Old capital of Armenian Cilicia Population: 95,000
Old name: Sis
In an area of the Eastern Mediterranean especially well endowed with dramatically-sited castles, Kozan still manages to stand out – as you drive towards it from Adana it’s hard to believe anyone could actually get near its castle which appears to perch on a pinnacle of rock jutting straight up 1,000 metres from the plain.
Backstory
Sis was founded in 1080 by Prince Reuben, a scion of the Bagratid family who had governed Ani, near Kars, until driven out by the Selçuks. It became the capital of Armenian Cilicia, a state which defied the Mamluks and formed an alliance with the Mongols to protect itself, only to fall victim eventually to the Ramazanoğlu Turks, themselves vassals of the Mongols.
The last king Leo IV died in exile in Paris in 1393 and is buried in the church of Saint-Denis.
Sis remained an important Armenian settlement centred on the Kilikya Monastery right through until 1915 when the Armenians were killed or driven out of town and the monastery destroyed.
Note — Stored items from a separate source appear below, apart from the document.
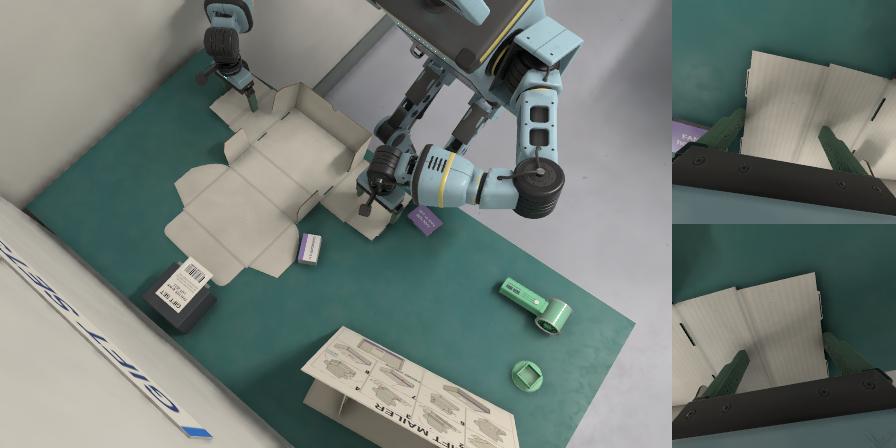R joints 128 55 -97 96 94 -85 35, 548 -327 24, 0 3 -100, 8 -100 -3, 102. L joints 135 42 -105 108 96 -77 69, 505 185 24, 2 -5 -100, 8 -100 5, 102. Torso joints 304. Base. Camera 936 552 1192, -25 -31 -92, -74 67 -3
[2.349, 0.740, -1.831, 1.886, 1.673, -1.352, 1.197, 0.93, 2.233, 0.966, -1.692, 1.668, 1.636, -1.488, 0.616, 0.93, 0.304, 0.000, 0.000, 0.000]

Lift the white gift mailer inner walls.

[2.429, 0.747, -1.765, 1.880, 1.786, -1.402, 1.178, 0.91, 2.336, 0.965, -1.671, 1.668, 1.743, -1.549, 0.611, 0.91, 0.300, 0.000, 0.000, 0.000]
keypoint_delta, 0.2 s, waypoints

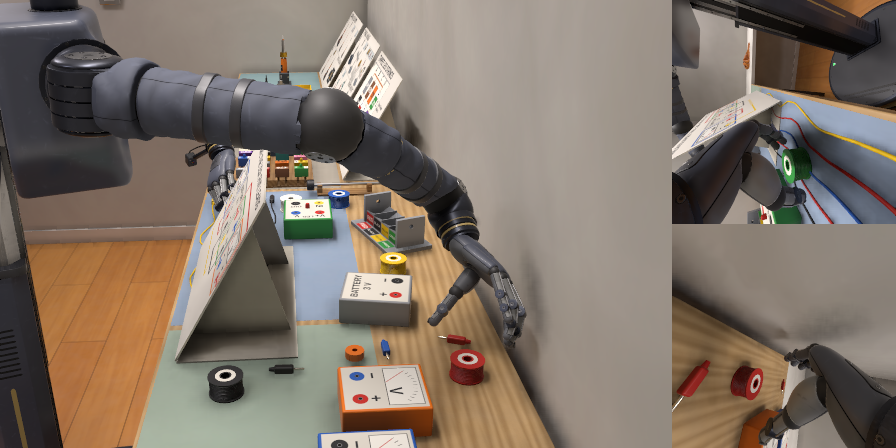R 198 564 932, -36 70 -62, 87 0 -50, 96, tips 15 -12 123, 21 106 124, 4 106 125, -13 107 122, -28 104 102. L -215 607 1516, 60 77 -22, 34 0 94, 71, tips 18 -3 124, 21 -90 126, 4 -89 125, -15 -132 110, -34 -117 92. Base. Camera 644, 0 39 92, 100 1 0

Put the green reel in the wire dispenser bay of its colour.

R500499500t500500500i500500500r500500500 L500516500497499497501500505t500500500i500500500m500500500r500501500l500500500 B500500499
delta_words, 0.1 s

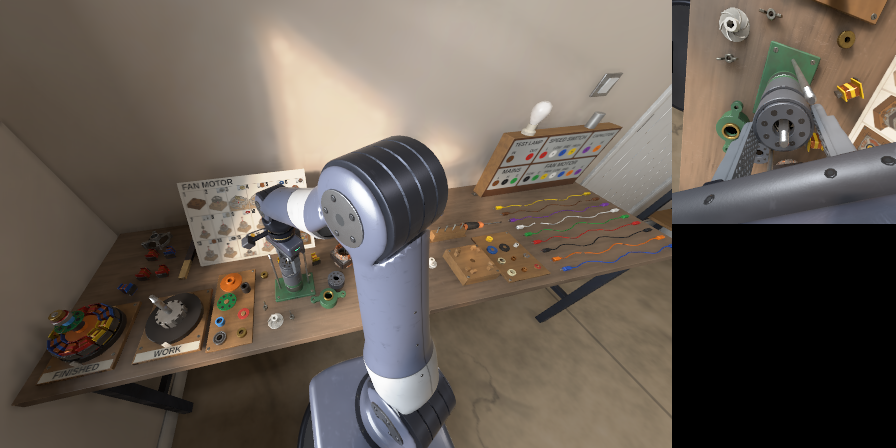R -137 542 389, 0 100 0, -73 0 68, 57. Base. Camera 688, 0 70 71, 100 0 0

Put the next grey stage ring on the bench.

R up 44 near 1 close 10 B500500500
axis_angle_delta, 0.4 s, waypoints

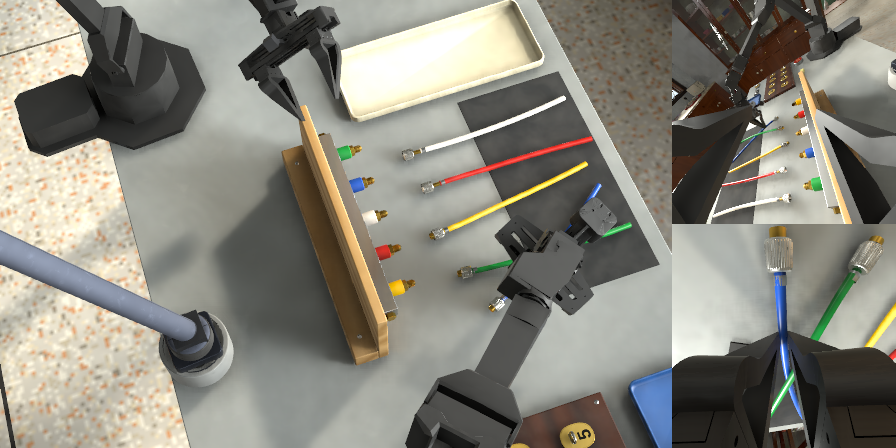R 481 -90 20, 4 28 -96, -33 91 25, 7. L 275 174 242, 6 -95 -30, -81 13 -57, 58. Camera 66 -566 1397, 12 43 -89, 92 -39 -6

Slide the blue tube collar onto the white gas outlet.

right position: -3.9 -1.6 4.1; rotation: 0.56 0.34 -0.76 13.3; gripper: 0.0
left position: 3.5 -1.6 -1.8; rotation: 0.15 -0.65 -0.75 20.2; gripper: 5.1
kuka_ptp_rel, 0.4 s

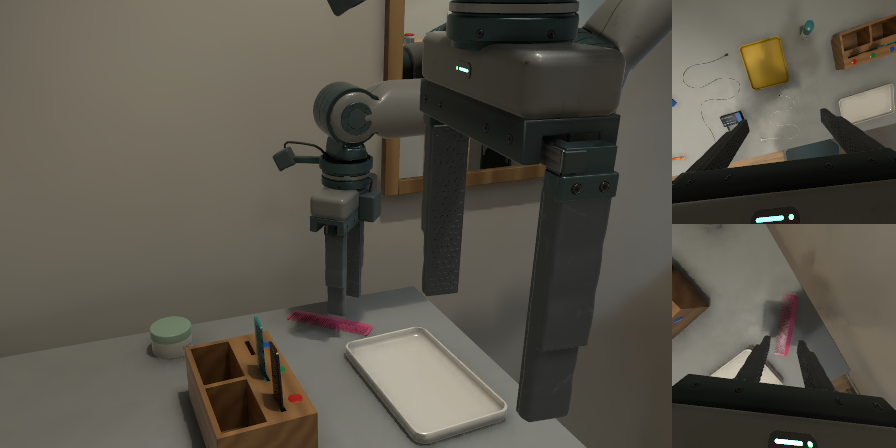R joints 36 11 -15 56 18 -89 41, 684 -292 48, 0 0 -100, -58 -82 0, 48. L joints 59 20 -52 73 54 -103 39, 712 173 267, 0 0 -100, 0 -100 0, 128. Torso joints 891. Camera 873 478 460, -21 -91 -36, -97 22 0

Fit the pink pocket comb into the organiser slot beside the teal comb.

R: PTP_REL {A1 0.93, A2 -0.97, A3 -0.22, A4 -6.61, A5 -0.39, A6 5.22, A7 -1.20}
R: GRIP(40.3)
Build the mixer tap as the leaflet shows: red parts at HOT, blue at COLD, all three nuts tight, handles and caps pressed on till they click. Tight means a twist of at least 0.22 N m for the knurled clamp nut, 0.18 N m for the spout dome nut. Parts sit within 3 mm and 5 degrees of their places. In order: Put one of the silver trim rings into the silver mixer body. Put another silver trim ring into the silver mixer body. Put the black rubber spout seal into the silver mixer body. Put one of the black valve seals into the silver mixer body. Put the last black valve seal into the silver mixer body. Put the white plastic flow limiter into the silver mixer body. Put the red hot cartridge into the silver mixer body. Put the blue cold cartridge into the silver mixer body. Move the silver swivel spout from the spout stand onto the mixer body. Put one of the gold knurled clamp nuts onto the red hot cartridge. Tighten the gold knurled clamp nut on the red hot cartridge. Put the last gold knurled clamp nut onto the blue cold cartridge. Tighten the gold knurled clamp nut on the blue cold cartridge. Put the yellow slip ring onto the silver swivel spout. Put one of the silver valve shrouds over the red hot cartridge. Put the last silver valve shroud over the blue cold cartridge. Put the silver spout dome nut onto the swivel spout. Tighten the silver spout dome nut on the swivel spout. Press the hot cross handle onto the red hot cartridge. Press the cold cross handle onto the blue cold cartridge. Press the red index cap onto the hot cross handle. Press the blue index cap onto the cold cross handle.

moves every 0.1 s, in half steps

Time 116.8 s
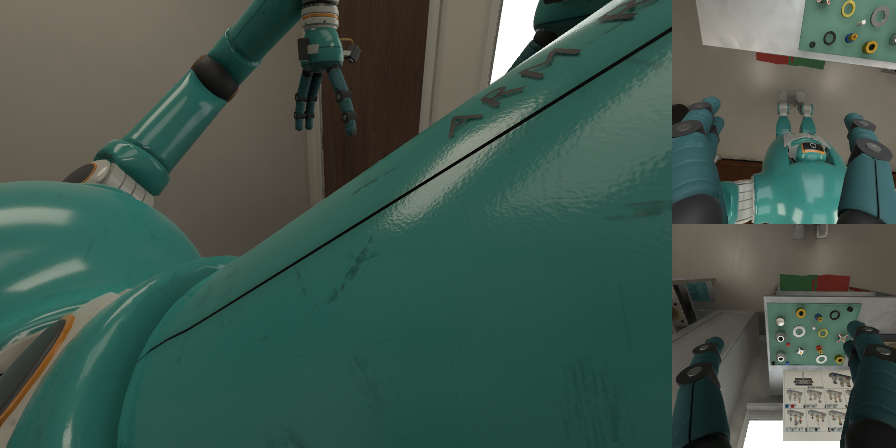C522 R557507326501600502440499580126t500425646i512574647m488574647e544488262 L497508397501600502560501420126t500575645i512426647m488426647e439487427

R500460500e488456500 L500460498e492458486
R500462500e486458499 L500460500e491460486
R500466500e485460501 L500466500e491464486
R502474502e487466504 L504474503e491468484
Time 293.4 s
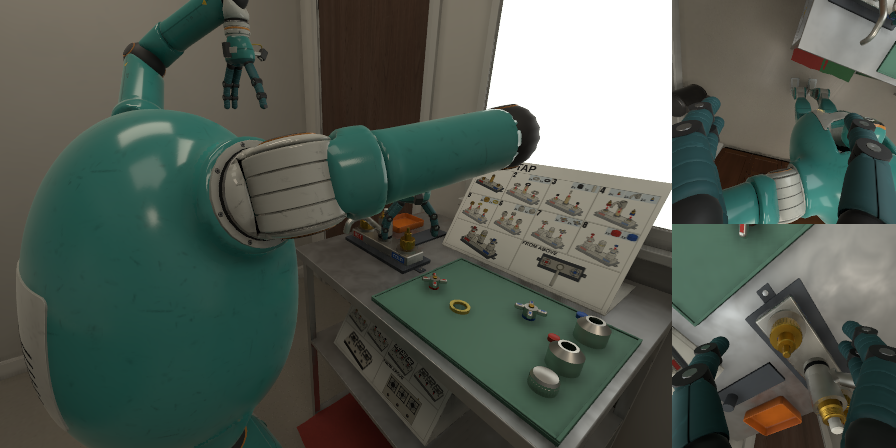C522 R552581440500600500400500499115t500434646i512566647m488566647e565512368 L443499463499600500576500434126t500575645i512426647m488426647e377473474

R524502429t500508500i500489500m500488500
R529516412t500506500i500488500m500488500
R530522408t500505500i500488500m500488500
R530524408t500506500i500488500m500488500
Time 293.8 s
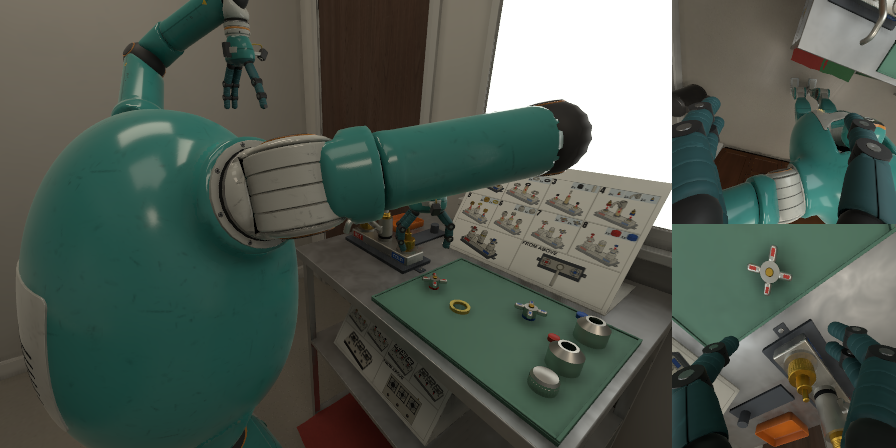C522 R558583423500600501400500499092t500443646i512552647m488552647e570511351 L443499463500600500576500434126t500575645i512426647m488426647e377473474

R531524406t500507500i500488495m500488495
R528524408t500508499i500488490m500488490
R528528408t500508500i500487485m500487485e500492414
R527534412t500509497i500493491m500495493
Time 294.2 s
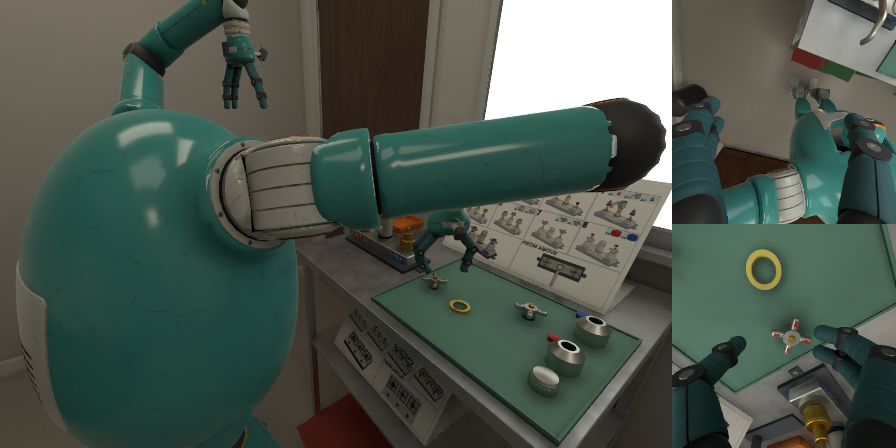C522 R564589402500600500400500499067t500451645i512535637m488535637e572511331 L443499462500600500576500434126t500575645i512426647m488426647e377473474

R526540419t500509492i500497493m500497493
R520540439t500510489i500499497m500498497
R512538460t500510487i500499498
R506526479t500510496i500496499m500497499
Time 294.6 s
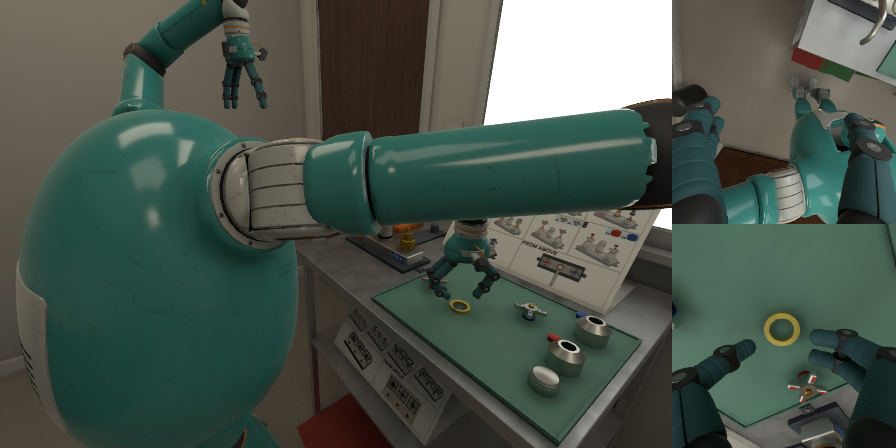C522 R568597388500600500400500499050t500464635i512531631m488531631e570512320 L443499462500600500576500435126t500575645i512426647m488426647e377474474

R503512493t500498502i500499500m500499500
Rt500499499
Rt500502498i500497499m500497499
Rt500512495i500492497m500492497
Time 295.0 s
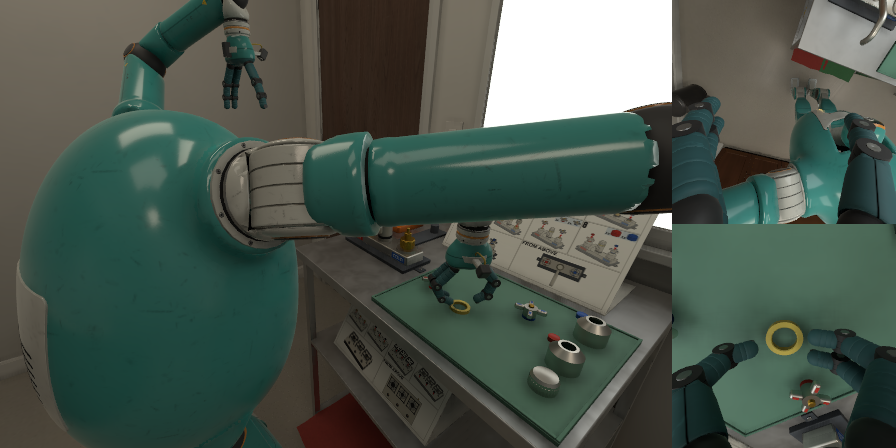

Today virtually nothing survives to even hint at what happened.
Around town
The town’s fortifications once consisted of two castles linked together with a city wall that extended for six km and was studded with forty-four towers. Long stretches of the wall still survive along with one of the castles on its pinnacle. A road has been laid all the way up to it; look out for two crumbling towers that guarded the lower fortress and then follow it straight up to the top. The ruins themselves have been left alone, and are difficult and potentially dangerous to explore.
The path up skirts an apse which is all that remains of the Monastery of St Sophia/Kilikya Monastery, seat of the Patriarchate of Sis from 1293 until it was demolished in 1921 and described by the late poet John Ash as the “Armenian Vatican”. Photographs taken at the start of the 20th century show it as an enormous if distinctly austere building.
In 1930 the Patriarchate relocated to Lebanon where it remains today.
The older part of Kozan is centred on an old bedesten (covered market) and the little shops around it that were restored in the 2010s. Here, too, is the 15th-century Hoş Kadem Cami, a mosque whose vaulted design owes much either to the Armenians or to the Crusaders who passed through here.
Sleeping
Yaver’in Konağı At the foot of the castle this delightful 13-room boutique hotel with a courtyard restaurant has been created out of an Ottoman-era wooden mansion dating back to the 1890s. Light and airy lounges are decorated with Ottoman-style sedirs (bench seating) but the rooms boast all mod-cons. Tel: 0322-515 0999
Transport info
Regular buses to Kozan (90 mins) leave NOT from Adana’s main bus terminal but from the provincial bus terminal at Yüregir. To get there, take a Belediye bus from the back of the main otogar or from near the Beşyol square in the town centre.